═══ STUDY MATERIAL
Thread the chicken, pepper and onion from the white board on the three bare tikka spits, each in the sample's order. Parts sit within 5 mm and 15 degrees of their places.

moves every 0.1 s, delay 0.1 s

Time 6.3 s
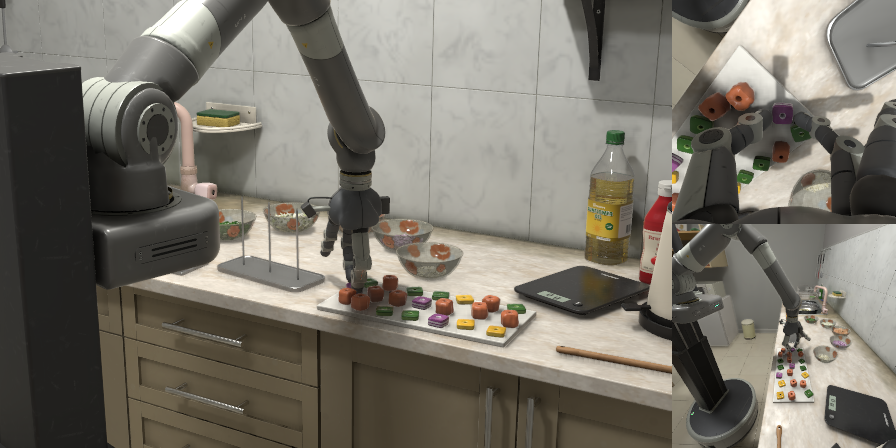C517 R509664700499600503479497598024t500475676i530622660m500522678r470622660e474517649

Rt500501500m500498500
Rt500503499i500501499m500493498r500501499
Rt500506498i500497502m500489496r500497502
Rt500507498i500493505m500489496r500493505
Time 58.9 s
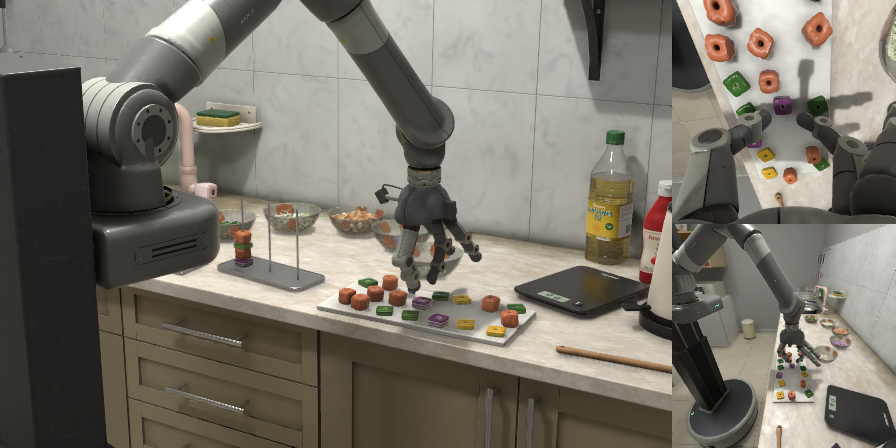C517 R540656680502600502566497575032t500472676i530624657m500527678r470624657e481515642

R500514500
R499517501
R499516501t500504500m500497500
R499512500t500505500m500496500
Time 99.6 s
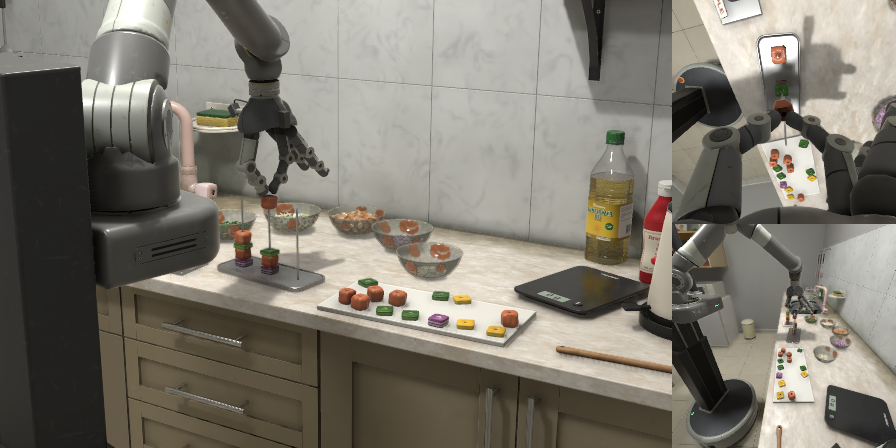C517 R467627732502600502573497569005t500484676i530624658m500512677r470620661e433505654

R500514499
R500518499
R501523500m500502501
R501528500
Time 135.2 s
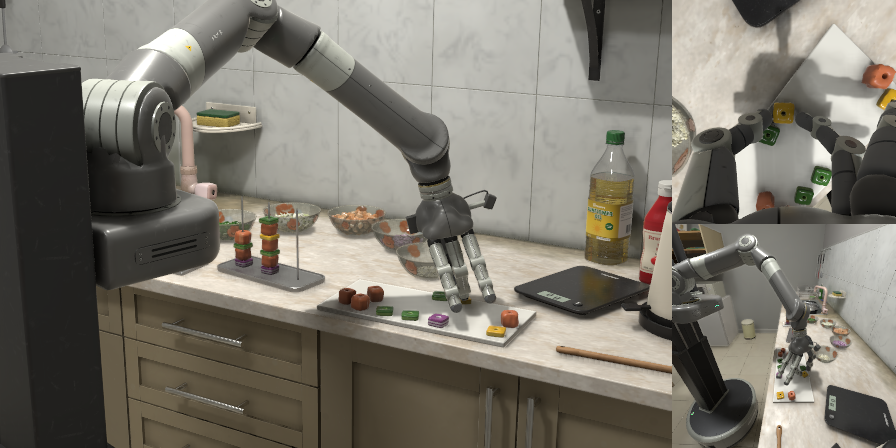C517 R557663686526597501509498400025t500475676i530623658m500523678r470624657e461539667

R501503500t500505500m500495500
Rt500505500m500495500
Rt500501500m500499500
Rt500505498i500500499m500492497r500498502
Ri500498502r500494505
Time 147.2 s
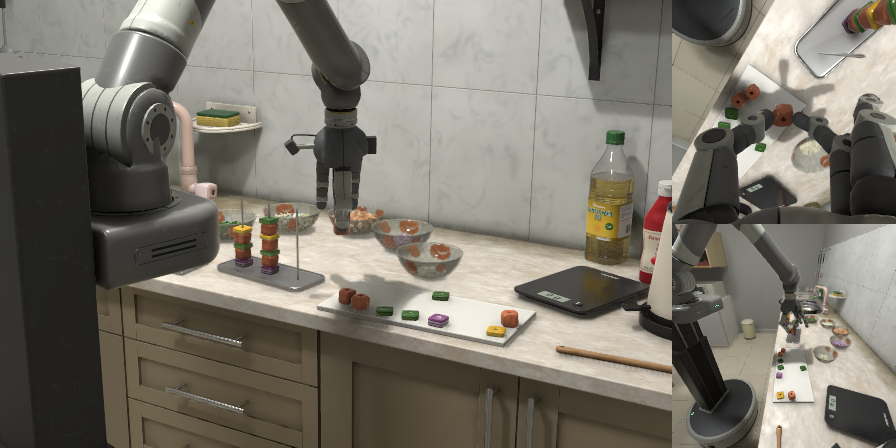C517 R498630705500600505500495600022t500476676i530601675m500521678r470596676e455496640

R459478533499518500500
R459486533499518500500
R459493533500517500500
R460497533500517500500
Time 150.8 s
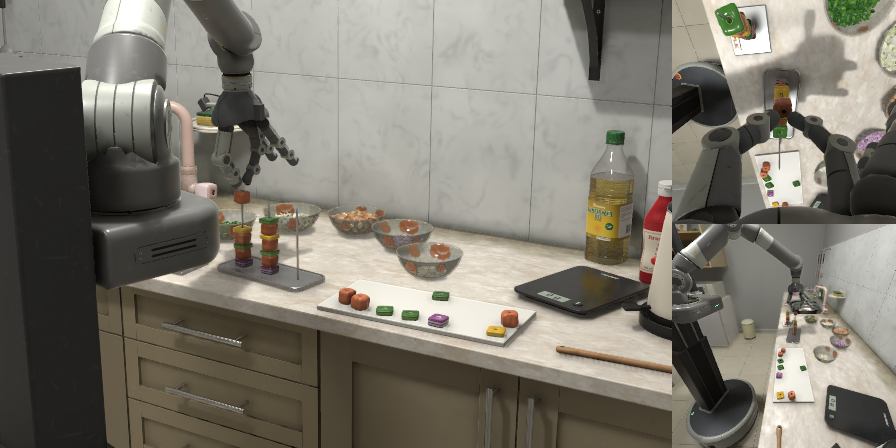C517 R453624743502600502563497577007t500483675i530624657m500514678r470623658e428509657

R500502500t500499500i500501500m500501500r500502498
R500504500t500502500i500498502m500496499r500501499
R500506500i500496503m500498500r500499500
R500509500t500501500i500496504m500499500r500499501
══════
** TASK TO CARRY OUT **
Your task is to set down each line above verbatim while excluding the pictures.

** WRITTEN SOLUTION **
Thread the chicken, pepper and onion from the white board on the three bare tikka spits, each in the sample's order. Parts sit within 5 mm and 15 degrees of their places.

moves every 0.1 s, delay 0.1 s

Time 6.3 s
C517 R509664700499600503479497598024t500475676i530622660m500522678r470622660e474517649

Rt500501500m500498500
Rt500503499i500501499m500493498r500501499
Rt500506498i500497502m500489496r500497502
Rt500507498i500493505m500489496r500493505
Time 58.9 s
C517 R540656680502600502566497575032t500472676i530624657m500527678r470624657e481515642

R500514500
R499517501
R499516501t500504500m500497500
R499512500t500505500m500496500
Time 99.6 s
C517 R467627732502600502573497569005t500484676i530624658m500512677r470620661e433505654

R500514499
R500518499
R501523500m500502501
R501528500
Time 135.2 s
C517 R557663686526597501509498400025t500475676i530623658m500523678r470624657e461539667

R501503500t500505500m500495500
Rt500505500m500495500
Rt500501500m500499500
Rt500505498i500500499m500492497r500498502
Ri500498502r500494505
Time 147.2 s
C517 R498630705500600505500495600022t500476676i530601675m500521678r470596676e455496640

R459478533499518500500
R459486533499518500500
R459493533500517500500
R460497533500517500500
Time 150.8 s
C517 R453624743502600502563497577007t500483675i530624657m500514678r470623658e428509657

R500502500t500499500i500501500m500501500r500502498
R500504500t500502500i500498502m500496499r500501499
R500506500i500496503m500498500r500499500
R500509500t500501500i500496504m500499500r500499501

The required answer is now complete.